The latest is the news that the first Detroit Saturday Night Building at 550 Fort that has a target on it to be demolished by the same folks who own the Fort Shelby Hotel. There’s a petition online to save the building built in 1911 by Preservation Detroit.
The Historic District Commission has a meeting about it on December 13, but since the building isn’t located in a historic district, the vote would be a suggestion and not binding.
Following the paper trail, Emmett Moten, Jr. looks to be the owner of the building in question and the surface parking lot next door. Also, importantly, he’s the orchestrator of the nearby Fort Shelby hotel that received a huge bucket of incentives to be built.
He’s also very connected in town with roots going back to Mayor Coleman Young, serving as his director of community and economic development from through most of the 80s. He was one of the folks behind the development of the General Motors Detroit-Hamtramck (we happen to have a clip of a resident back then cursing his name in our podcast on the subject).
Some say he was instrumental in bringing the Ilitch empire downtown for the Fox Theatre deal, too. Moten is now in the private sector and involved in their District Detroit projects, too.
He has access to people and capital, so here’s what’s perplexing about this move. Detroit real estate is in demand. Talking to multiple real estate sources over the last year, it’s stuff with character and age that people moving downtown really want. And we really don’t have much of it left.
After all, no one moves to Detroit for the surface parking lots.
In Detroit, we’ve decimated our downtown and our community fabric in a quest for the tin holy grail of suburbanite sportsball traffic and easy parking. Now, I love the sportsball as much as anyone, but there’s no reason as a major city we can’t have both a neighborhood and attractions.
Except lack of vision.
The market has changed. Folks like Dan Gilbert and The Platform have proven that it can be done, and done well.

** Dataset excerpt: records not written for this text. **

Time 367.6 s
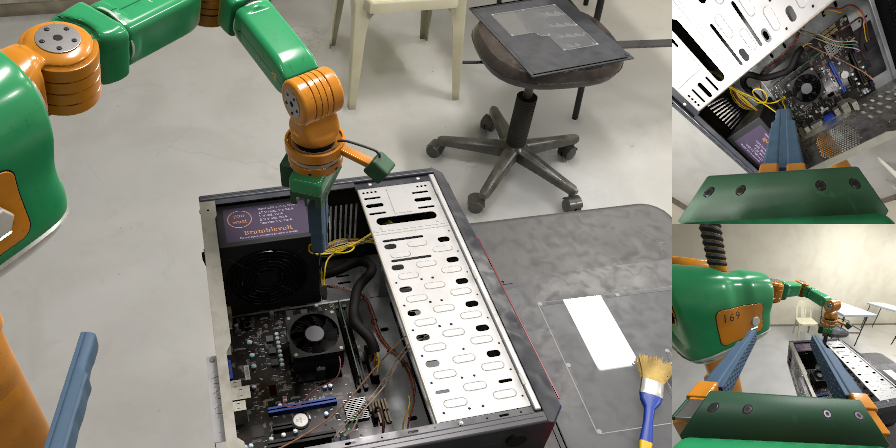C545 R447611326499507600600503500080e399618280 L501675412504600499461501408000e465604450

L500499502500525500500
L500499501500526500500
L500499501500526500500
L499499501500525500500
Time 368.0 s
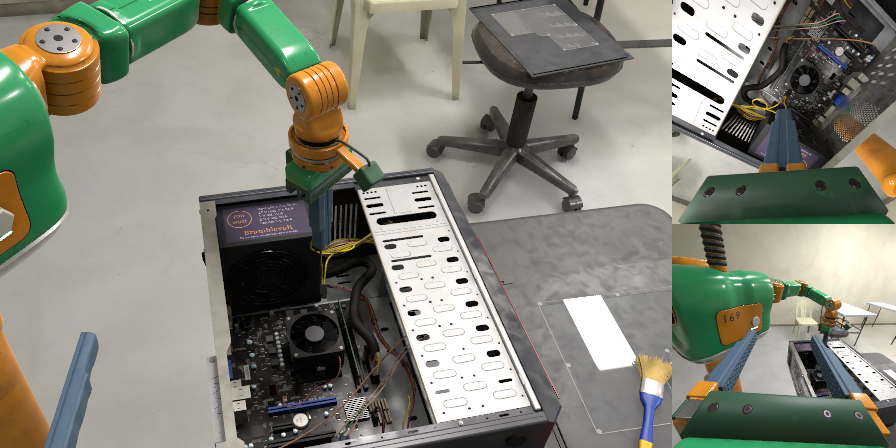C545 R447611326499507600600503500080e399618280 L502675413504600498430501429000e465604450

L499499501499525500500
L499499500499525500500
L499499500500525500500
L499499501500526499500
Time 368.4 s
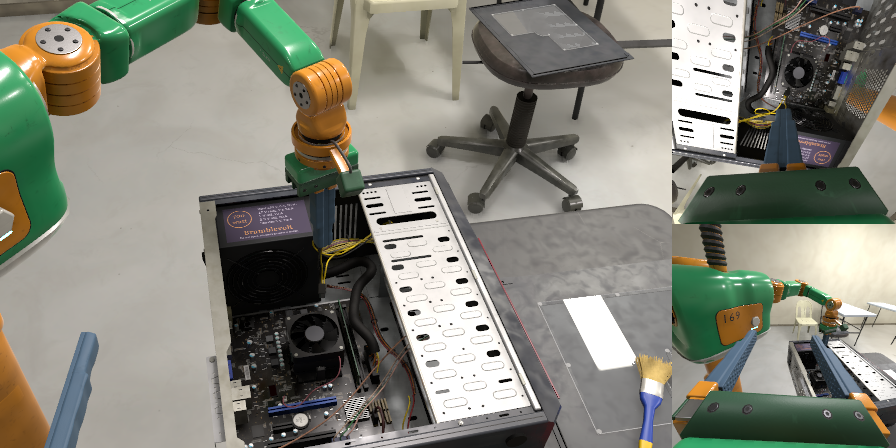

I’ve been here long enough to remember the series broken grand promises and seemingly forever empty buildings.
And yes, it’s great the the Fort Shelby was renovated. But that was 10 years ago. That doesn’t give you a free pass forever.
Just walk around the block of the Shinola Hotel and you’ll see what I mean. There was a surface parking lot filled with a beautiful, new building and historic rehabilitation around the entire block. The Madison block next door, too. There are plenty of examples.
And if the hotel needs more parking (that’s going to be my educated assumption knowing the ownership connection), there are plenty of ways to incorporate old and new. And a surface parking lot is the least, worst best use of land in a major city.
Just like we should have affordable opportunities to keep long-term residents in the city, we should have development that keeps the long-term character of our city.
Maybe I’ll hit Warby Parker on the way home and buy Mr. Moten a new set of glasses to help him have a little better vision.